Markovic Marko, Dosen Strahinja, Popovic Dejan, Graimann Bernhard, Farina Dario
Department of Translational Research and Knowledge Management, Otto Bock HealthCare GmbH, D-37115 Duderstadt, Germany.
J Neural Eng. 2015 Dec;12(6):066022. doi: 10.1088/1741-2560/12/6/066022. Epub 2015 Nov 3.

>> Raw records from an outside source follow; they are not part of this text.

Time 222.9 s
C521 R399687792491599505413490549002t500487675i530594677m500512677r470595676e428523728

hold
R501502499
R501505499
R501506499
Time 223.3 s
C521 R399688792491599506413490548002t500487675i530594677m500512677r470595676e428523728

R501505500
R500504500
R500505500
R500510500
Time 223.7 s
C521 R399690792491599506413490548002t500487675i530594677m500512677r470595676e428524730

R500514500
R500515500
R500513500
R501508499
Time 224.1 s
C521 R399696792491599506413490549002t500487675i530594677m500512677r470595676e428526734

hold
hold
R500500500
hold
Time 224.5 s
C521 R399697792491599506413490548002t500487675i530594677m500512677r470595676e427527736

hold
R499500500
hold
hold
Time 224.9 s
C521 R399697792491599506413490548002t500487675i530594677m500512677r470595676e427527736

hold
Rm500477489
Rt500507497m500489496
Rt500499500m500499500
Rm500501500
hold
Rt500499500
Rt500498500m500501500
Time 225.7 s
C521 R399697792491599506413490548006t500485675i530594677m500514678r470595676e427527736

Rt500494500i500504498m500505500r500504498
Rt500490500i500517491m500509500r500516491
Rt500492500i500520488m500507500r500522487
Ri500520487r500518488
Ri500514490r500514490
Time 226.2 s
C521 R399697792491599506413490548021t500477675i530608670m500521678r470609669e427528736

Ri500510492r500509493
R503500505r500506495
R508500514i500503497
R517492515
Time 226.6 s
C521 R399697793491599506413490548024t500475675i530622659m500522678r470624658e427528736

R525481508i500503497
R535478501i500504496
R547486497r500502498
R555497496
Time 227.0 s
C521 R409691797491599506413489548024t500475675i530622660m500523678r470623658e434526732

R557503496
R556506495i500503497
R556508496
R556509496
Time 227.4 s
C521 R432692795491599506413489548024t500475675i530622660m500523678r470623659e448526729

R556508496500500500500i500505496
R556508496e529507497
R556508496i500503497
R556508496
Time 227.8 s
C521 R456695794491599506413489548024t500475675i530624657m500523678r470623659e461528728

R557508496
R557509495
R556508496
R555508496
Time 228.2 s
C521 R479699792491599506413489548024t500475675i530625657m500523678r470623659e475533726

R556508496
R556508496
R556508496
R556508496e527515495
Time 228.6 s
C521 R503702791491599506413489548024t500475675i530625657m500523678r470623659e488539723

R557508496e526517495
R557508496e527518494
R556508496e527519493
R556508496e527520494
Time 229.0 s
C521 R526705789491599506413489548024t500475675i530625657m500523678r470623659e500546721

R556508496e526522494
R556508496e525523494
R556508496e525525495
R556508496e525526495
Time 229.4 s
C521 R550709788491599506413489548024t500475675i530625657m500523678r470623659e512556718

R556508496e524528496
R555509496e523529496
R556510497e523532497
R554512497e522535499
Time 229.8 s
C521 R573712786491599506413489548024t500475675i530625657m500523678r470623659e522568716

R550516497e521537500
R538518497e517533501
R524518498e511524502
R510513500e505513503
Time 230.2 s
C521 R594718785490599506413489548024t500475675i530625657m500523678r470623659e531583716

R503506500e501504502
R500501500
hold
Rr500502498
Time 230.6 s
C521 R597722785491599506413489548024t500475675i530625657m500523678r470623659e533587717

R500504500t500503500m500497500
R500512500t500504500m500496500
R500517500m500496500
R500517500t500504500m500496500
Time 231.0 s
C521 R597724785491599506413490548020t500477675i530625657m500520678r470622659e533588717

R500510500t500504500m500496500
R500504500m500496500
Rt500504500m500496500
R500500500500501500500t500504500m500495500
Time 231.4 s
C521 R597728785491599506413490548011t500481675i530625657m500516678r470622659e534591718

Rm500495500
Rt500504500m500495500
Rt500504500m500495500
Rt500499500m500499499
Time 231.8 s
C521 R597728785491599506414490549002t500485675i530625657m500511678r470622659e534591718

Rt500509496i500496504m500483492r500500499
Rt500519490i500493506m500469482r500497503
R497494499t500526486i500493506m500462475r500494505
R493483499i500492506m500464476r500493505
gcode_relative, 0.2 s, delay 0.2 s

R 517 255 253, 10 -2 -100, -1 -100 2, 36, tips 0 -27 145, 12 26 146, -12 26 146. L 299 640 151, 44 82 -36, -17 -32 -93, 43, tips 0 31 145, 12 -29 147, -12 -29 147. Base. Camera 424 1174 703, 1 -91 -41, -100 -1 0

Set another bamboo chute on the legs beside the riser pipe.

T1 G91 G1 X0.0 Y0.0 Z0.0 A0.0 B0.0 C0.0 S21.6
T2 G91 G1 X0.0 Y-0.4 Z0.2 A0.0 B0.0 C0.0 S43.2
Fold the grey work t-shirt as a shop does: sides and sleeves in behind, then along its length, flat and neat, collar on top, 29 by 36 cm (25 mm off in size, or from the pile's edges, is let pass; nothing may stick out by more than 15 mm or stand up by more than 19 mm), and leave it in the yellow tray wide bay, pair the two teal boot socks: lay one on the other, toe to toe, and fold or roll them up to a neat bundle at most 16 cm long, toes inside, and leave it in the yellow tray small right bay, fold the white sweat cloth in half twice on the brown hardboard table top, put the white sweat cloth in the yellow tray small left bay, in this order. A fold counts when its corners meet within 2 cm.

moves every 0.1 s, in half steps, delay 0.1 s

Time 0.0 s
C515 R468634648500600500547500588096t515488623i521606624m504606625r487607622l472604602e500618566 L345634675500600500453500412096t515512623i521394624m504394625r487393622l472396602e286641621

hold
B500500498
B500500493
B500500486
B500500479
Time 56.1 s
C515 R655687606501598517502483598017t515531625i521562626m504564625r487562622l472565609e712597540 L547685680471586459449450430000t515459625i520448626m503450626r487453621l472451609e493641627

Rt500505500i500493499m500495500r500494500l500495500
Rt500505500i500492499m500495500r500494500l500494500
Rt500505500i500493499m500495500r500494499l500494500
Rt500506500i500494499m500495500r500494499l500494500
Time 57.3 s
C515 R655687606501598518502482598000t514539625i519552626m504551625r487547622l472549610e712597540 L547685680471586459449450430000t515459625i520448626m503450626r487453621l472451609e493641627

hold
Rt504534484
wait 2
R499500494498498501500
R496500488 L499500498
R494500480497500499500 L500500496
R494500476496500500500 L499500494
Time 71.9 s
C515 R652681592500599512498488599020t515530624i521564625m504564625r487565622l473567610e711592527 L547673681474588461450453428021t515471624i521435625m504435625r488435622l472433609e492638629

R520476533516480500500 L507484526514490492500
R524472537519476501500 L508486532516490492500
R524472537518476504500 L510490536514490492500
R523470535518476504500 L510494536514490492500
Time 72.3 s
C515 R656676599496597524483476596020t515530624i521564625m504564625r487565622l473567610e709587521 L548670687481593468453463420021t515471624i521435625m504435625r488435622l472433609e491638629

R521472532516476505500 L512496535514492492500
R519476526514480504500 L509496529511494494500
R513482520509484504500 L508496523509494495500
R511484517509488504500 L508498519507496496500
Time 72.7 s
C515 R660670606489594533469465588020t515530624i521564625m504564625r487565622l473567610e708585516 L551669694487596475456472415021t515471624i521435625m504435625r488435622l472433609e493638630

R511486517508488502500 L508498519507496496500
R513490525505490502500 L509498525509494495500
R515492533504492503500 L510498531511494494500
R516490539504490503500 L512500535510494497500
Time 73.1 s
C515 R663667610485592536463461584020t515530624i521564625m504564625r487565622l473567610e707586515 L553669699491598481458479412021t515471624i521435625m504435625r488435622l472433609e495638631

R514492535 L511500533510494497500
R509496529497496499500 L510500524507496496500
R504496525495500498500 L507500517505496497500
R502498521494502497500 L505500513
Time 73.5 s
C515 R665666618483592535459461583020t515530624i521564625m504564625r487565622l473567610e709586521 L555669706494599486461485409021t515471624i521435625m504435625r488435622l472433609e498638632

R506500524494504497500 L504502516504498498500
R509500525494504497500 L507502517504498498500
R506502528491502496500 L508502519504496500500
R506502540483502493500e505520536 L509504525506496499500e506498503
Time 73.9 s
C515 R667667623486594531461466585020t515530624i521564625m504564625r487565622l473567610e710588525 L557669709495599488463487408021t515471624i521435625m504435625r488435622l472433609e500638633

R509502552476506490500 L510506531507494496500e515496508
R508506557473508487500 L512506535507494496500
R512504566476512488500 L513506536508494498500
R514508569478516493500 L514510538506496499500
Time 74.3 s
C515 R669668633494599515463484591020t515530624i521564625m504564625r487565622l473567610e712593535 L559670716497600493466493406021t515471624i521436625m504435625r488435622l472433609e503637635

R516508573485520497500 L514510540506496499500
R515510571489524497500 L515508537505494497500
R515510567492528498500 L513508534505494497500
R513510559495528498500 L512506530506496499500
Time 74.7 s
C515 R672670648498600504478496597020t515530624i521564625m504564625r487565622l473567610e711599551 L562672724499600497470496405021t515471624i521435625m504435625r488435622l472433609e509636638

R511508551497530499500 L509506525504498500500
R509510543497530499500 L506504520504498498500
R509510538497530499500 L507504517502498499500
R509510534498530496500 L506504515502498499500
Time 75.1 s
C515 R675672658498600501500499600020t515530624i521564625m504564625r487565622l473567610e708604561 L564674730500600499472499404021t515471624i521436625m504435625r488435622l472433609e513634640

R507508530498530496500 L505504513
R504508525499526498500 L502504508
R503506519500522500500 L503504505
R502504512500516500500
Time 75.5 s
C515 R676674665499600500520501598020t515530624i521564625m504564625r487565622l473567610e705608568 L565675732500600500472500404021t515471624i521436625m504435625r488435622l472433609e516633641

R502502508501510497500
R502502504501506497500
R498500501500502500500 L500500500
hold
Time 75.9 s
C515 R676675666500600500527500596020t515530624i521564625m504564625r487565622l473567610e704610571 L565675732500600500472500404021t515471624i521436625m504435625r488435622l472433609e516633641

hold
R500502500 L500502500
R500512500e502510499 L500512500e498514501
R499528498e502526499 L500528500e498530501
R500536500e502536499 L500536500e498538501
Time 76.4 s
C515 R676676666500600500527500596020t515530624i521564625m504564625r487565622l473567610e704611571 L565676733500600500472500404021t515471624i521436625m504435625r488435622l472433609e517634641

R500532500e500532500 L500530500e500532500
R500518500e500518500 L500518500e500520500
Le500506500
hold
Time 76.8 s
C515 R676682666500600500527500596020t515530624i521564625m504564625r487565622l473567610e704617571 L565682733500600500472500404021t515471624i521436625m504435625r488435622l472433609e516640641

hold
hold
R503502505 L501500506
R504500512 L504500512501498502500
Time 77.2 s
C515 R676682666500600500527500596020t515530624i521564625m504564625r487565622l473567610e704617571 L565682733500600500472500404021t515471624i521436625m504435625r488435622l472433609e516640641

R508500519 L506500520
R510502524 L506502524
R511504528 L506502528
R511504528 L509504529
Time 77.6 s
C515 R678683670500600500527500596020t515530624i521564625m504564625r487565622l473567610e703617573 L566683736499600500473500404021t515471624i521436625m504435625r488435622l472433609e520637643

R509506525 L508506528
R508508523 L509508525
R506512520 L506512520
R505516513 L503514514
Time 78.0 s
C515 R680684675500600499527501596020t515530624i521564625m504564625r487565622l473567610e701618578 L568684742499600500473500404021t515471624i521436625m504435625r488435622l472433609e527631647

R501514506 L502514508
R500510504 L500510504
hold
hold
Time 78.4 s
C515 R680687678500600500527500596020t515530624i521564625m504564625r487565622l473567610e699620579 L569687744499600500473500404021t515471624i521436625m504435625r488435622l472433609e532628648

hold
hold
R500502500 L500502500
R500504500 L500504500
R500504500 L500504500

Myoelectric activity volitionally generated by the user is often used for controlling hand prostheses in order to replicate the synergistic actions of muscles in healthy humans during grasping. Muscle synergies in healthy humans are based on the integration of visual perception, heuristics and proprioception. Here, we demonstrate how sensor fusion that combines artificial vision and proprioceptive information with the high-level processing characteristics of biological systems can be effectively used in transradial prosthesis control.
We developed a novel context- and user-aware prosthesis (CASP) controller integrating computer vision and inertial sensing with myoelectric activity in order to achieve semi-autonomous and reactive control of a prosthetic hand. The presented method semi-automatically provides simultaneous and proportional control of multiple degrees-of-freedom (DOFs), thus decreasing overall physical effort while retaining full user control. The system was compared against the major commercial state-of-the art myoelectric control system in ten able-bodied and one amputee subject. All subjects used transradial prosthesis with an active wrist to grasp objects typically associated with activities of daily living.
The CASP significantly outperformed the myoelectric interface when controlling all of the prosthesis DOF. However, when tested with less complex prosthetic system (smaller number of DOF), the CASP was slower but resulted with reaching motions that contained less compensatory movements. Another important finding is that the CASP system required minimal user adaptation and training.
The CASP constitutes a substantial improvement for the control of multi-DOF prostheses. The application of the CASP will have a significant impact when translated to real-life scenarious, particularly with respect to improving the usability and acceptance of highly complex systems (e.g., full prosthetic arms) by amputees.
用户自主产生的肌电活动常被用于控制手部假肢,以复制健康人抓握时肌肉的协同动作。健康人的肌肉协同作用基于视觉感知、启发法和本体感觉的整合。在此,我们展示了如何将结合人工视觉和本体感觉信息以及生物系统高级处理特性的传感器融合有效地用于经桡骨截肢假肢的控制。
我们开发了一种新型的情境和用户感知假肢(CASP)控制器,将计算机视觉、惯性传感与肌电活动相结合,以实现对假手的半自主和反应式控制。所提出的方法半自动地提供对多个自由度(DOF)的同步和比例控制,从而在保持用户完全控制的同时减少整体体力消耗。该系统在10名健全人和1名截肢者身上与主要的商业先进肌电控制系统进行了比较。所有受试者都使用带有主动手腕的经桡骨截肢假肢来抓握通常与日常生活活动相关的物体。
在控制假肢的所有自由度时,CASP明显优于肌电接口。然而,当用不太复杂的假肢系统(自由度数量较少)进行测试时,CASP速度较慢,但达到的动作包含的补偿性动作较少。另一个重要发现是,CASP系统所需的用户适应和训练极少。
CASP在多自由度假肢控制方面有了实质性改进。当应用于实际场景时,特别是在提高截肢者对高度复杂系统(如全假肢手臂)的可用性和接受度方面,CASP的应用将产生重大影响。